Norman Sheil

Personal information
- Born: 22 October 1932 Liverpool, England
- Died: 25 October 2018 (aged 86) Niagara-On-The-Lake, Ontario, Canada

Team information
- Discipline: Road and track
- Role: Rider
- Rider type: Endurance

Amateur team
- Melling Wheelers

Medal record
Representing England
UCI World Championships
| Gold medal – first place | 1955 Milan | Individual pursuit |
| Gold medal – first place | 1958 Paris | Individual pursuit |
British Empire and Commonwealth Games
| Gold medal – first place | 1954 Vancouver | Individual pursuit |
| Gold medal – first place | 1958 Cardiff | Individual pursuit |

= Norman Sheil =

English cyclist (1932–2018)

Norman Leslie Sheil (22 October 1932 – 25 October 2018) was a racing cyclist who won world pursuit championships for Britain in 1955 and 1958 and rode the Tour de France in 1960. He became national coach of the British Cycling Federation and later of the Canadian Cycling Association. He returned to racing in 1998, one month after the birth of his grandson, and won the world points championship for over-65s, in Manchester England.

== Origins ==
Born in Liverpool on 22 October 1932, Norman Sheil started club riding with the Phoenix (Aintree) club in Liverpool in 1948. He said: "I shall never forget those 40 miles, especially the look on my mother's face when she saw me after the run ended. She thought I was deadly ill or something. And I didn't feel so good, as a matter of fact."

He rode his first race at the end of 1948, using a bicycle he had built himself from a frame given to him by an uncle, Bill Cronshaw, a racer in the 1920s. As his love of bike racing continued to get stronger. Fellow L'Pool racers were telling Norman. "If you want to get real good at bike racing then you have to meet Eddie Soens." Eddie met Norman by the front door of the Soens bike shop. "What can I do for you lad ?" Eddie asked. "I've heard. That to become a great bike rider I need to associate myself with you". From there Norman rode a 25-mile [40 km] time-trial in 1h 9m 4s. By 1949 he had improved to 1h 3m 30s, in an event held by the Molyneux club on Merseyside. He moved clubs, from the Phoenix to Walton Paragon, rode a little in 1950 and was then called for national service in February 1951. He spent two years as a naval signalman but without cycling. After his return from service Norman joined the Melling Wheelers.

== Amateur career ==
Sheil was the first British rider to ride a 25-mile time-trial in 55 minutes, using a 48x15 fixed wheel (i.e. 86 inch gear) in 1957. He held national records at 5, 10, 25 miles and 1 hour (26miles 1398yds).

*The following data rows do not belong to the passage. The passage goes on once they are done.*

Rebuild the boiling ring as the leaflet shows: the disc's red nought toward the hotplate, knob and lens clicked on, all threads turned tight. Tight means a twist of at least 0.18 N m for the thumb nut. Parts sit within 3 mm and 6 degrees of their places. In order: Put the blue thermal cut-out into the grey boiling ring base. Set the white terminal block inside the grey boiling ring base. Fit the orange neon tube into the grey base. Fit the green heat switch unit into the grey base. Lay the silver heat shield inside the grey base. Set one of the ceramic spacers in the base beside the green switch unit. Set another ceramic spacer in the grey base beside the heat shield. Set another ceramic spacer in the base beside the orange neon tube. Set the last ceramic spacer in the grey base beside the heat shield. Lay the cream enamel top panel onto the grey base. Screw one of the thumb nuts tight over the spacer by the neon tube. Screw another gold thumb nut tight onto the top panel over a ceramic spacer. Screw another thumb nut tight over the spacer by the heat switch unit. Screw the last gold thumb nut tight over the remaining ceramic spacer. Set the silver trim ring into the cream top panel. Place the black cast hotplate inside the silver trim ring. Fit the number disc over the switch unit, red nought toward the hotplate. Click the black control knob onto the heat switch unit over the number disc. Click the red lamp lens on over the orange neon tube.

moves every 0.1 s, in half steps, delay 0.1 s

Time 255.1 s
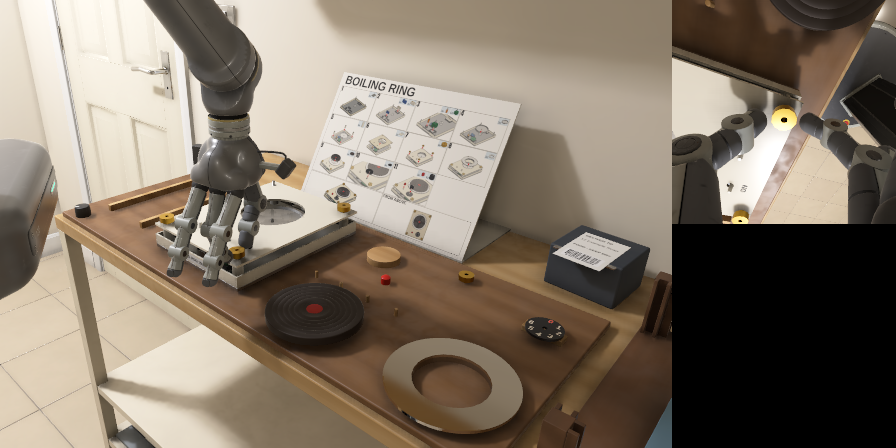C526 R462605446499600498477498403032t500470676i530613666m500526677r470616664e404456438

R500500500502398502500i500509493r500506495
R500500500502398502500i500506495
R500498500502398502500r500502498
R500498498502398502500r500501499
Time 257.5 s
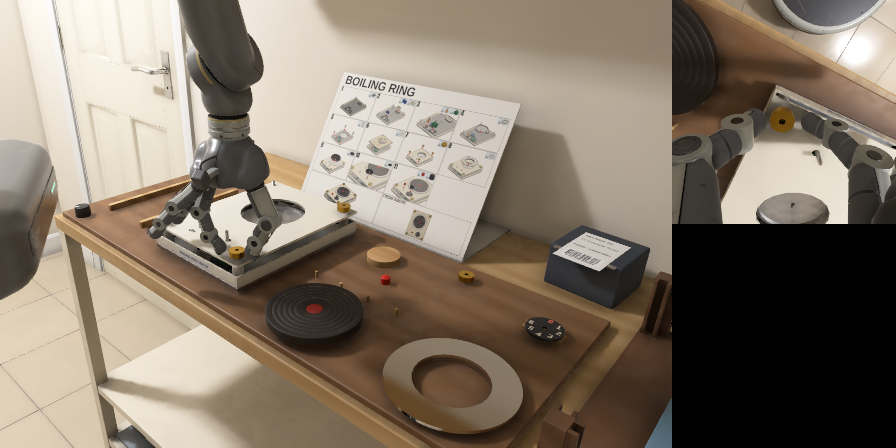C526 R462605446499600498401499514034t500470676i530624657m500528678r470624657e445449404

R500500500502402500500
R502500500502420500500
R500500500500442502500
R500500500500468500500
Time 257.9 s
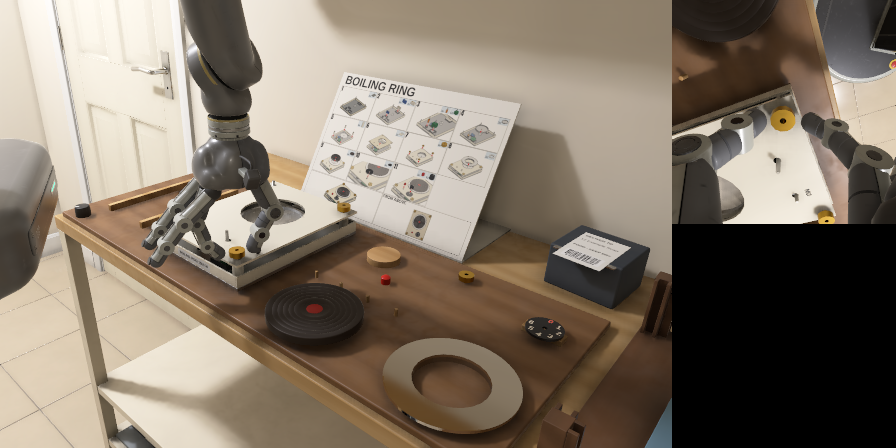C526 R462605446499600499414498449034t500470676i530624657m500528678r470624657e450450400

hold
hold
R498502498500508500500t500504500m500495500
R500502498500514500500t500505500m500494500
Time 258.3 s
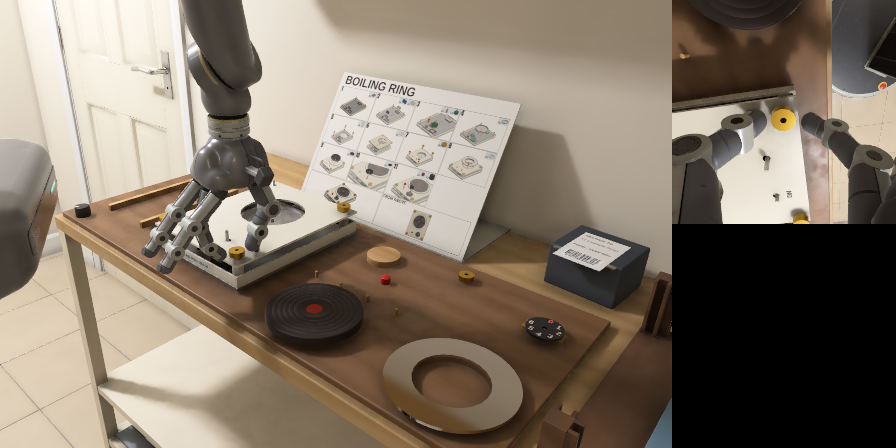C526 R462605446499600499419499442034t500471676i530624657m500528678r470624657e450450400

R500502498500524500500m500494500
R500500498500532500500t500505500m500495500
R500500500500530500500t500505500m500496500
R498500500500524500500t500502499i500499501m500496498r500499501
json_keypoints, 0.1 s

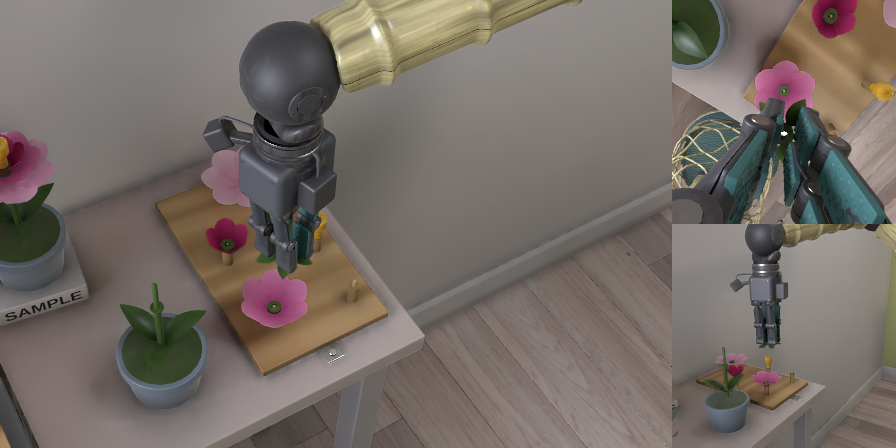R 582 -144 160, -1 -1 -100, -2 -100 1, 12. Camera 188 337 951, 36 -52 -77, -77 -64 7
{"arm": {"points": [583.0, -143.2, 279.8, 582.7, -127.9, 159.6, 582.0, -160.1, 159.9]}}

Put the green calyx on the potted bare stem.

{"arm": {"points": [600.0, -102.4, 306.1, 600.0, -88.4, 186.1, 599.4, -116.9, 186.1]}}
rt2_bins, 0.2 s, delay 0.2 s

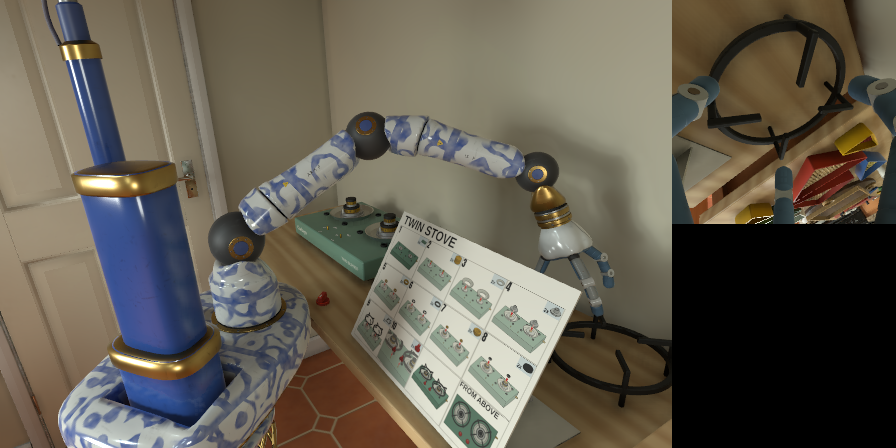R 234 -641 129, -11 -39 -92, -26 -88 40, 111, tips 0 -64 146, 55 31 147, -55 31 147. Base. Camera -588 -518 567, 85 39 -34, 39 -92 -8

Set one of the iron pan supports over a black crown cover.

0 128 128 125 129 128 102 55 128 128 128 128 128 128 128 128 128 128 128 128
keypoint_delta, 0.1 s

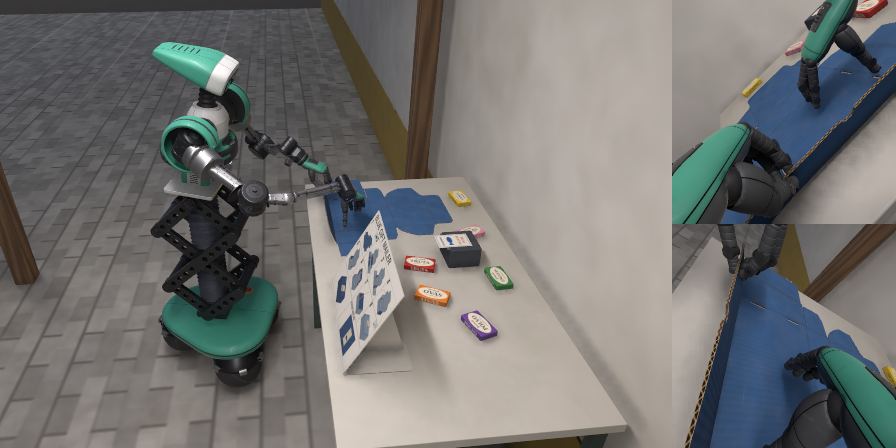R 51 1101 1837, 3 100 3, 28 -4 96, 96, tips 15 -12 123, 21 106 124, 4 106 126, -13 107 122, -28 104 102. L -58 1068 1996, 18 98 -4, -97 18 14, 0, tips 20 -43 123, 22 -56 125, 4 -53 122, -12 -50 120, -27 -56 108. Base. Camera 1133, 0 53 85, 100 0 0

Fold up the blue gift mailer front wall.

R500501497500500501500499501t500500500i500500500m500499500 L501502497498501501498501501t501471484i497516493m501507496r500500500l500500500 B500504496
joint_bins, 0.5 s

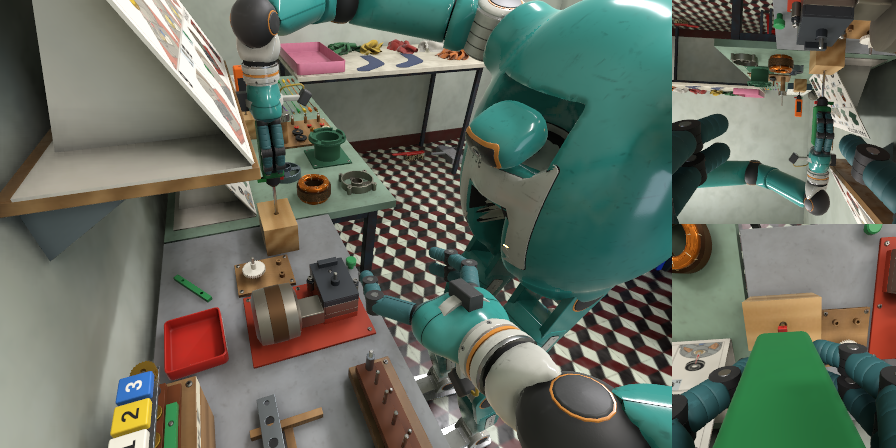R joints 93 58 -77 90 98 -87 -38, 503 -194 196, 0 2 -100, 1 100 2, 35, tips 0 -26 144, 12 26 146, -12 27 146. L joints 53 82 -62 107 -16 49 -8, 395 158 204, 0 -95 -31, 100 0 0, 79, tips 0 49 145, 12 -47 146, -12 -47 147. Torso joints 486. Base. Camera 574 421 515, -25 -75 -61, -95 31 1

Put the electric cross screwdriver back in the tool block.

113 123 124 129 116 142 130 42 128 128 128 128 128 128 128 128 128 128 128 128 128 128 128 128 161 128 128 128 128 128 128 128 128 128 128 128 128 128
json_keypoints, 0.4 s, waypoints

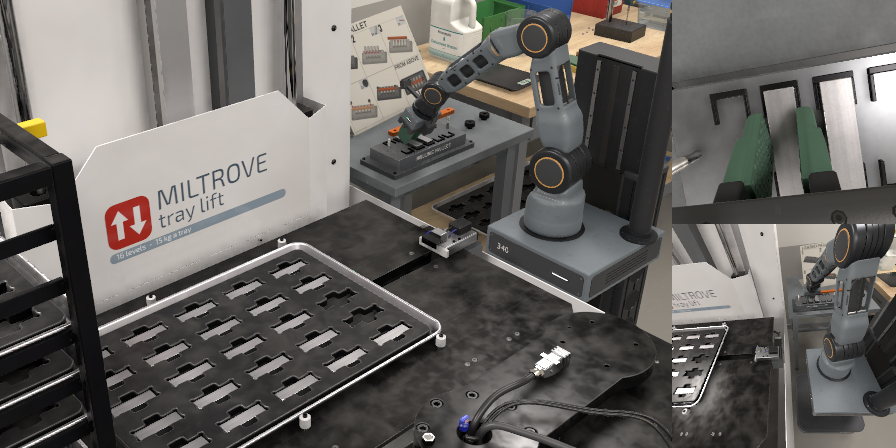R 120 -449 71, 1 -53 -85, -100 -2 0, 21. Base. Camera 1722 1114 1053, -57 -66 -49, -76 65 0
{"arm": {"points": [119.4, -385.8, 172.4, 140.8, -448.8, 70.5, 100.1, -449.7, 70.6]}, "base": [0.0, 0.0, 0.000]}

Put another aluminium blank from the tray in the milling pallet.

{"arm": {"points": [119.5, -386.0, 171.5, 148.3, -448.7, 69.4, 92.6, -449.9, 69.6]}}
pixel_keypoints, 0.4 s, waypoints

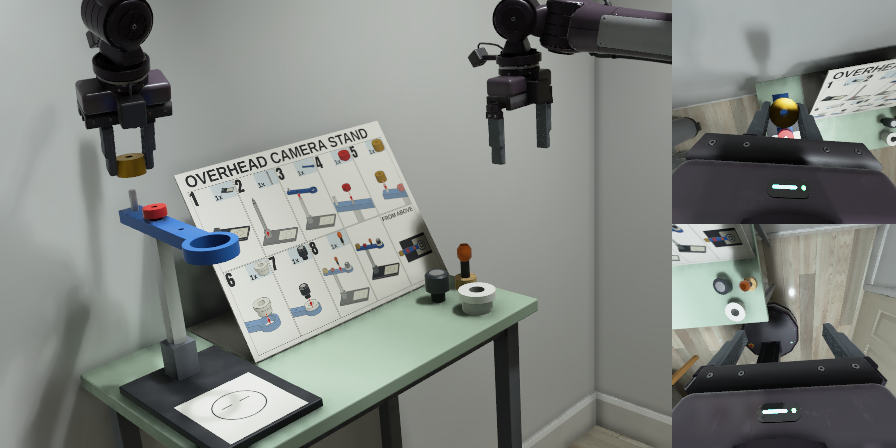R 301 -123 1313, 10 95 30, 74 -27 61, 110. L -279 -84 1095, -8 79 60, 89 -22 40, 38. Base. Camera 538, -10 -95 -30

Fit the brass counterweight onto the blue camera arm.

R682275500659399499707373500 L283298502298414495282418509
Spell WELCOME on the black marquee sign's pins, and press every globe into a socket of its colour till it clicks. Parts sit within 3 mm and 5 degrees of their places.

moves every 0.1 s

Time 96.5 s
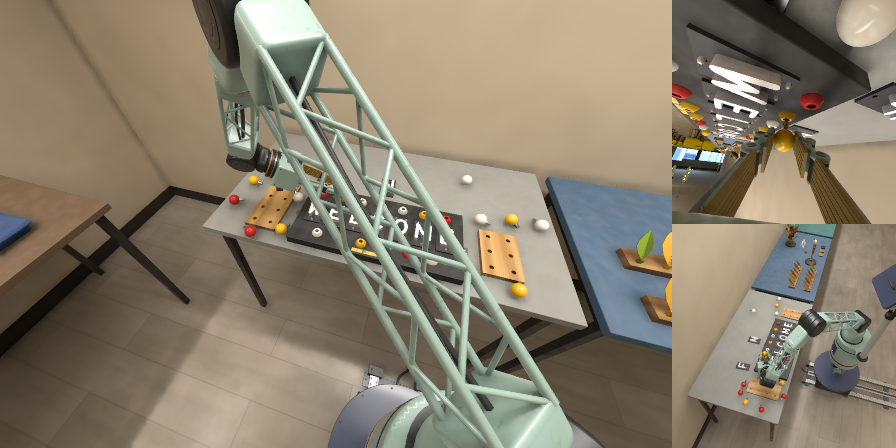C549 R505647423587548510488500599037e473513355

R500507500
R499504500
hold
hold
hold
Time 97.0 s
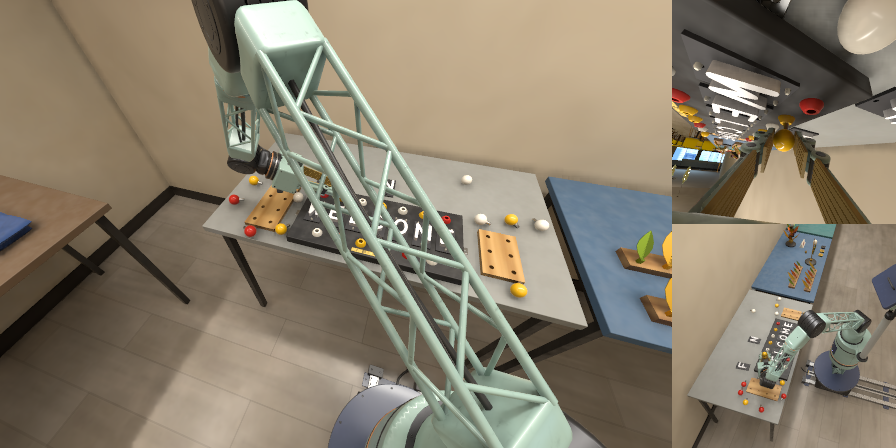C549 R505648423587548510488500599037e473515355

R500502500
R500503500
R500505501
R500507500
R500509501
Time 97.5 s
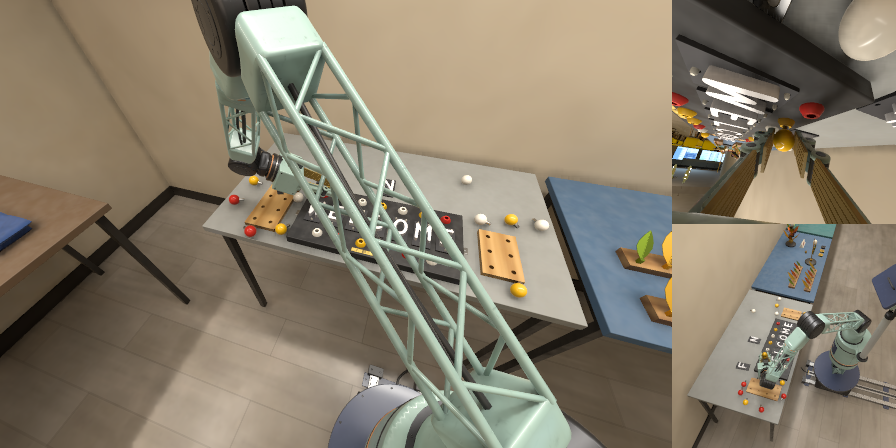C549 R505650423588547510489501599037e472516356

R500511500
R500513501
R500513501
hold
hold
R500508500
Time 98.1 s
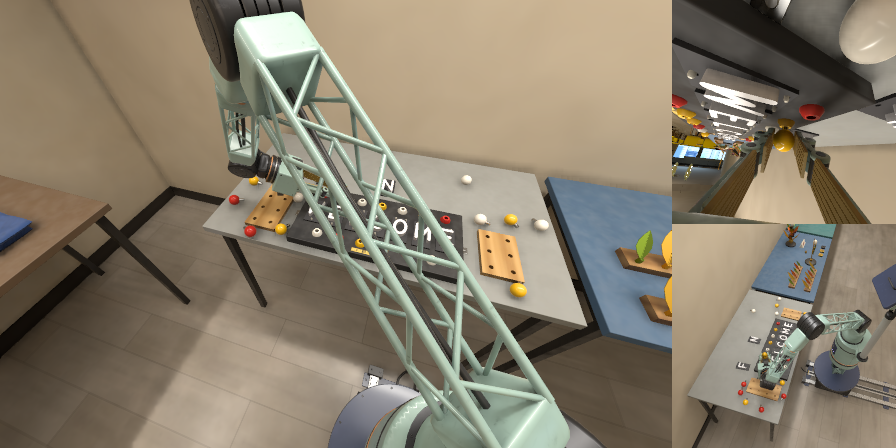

Sheil won the 1954 Empire Games pursuit championship in 5m 3.5sec, beating his England teammate Pete Brotherton by six seconds. His title and then a national record time of 5m 10s later that year in London made selection for the following year's world championship in Milan inevitable. Sheil met the defending champion, Leandro Faggin of Italy, in the semi-final. Sheil won that match and Brotherton won his so that the two Britons met in the final. Sheil won in a British record of 4m 57s.

He represented the England team in the pursuit event at the 1958 British Empire and Commonwealth Games in Cardiff, Wales, winning the gold medal.

== Tour de France ==
Sheil raced on the road in France after winning the pursuit championship for the second time, winning six times. He was one of several British riders such as Stan Brittain, Harry Reynolds and John Kennedy. Two others—Tom Simpson and Brian Robinson—were more established there. The growing number of British riders in France, and the end of a civil war between the National Cyclists Union and the British League of Racing Cyclists, led the Tour de France to invite a team of eight from Britain in 1960. The Tour was still disputed by national rather than trade teams.

Only Robinson and Simpson finished, 26th and 29th. Sheil dropped out after crashing on the 11th stage, when he was in 14th place.

== Coaching ==
Sheil retired from racing soon after the Tour, his last international race taking place in San Sebastian, Spain, in 1963. In 1965 he became national coach in Britain, helping establish the British Cycle Coaching Scheme and the English (now British) Schools Cycling Association. He held the job until 1972. He was Canadian national coach from 1978 to 1982, then a track coach in the US in 1989. He died at his home in Niagara-On-The-Lake, Ontario on 25 October 2018, following complications of both leukaemia and vascular dementia, leaving behind his wife Rachel,
his son, Martin and his family, including his grandchildren, Benjamin, Harry and Jessica.

==Golden Book of Cycling==
He has an entry in The Golden Book of Cycling.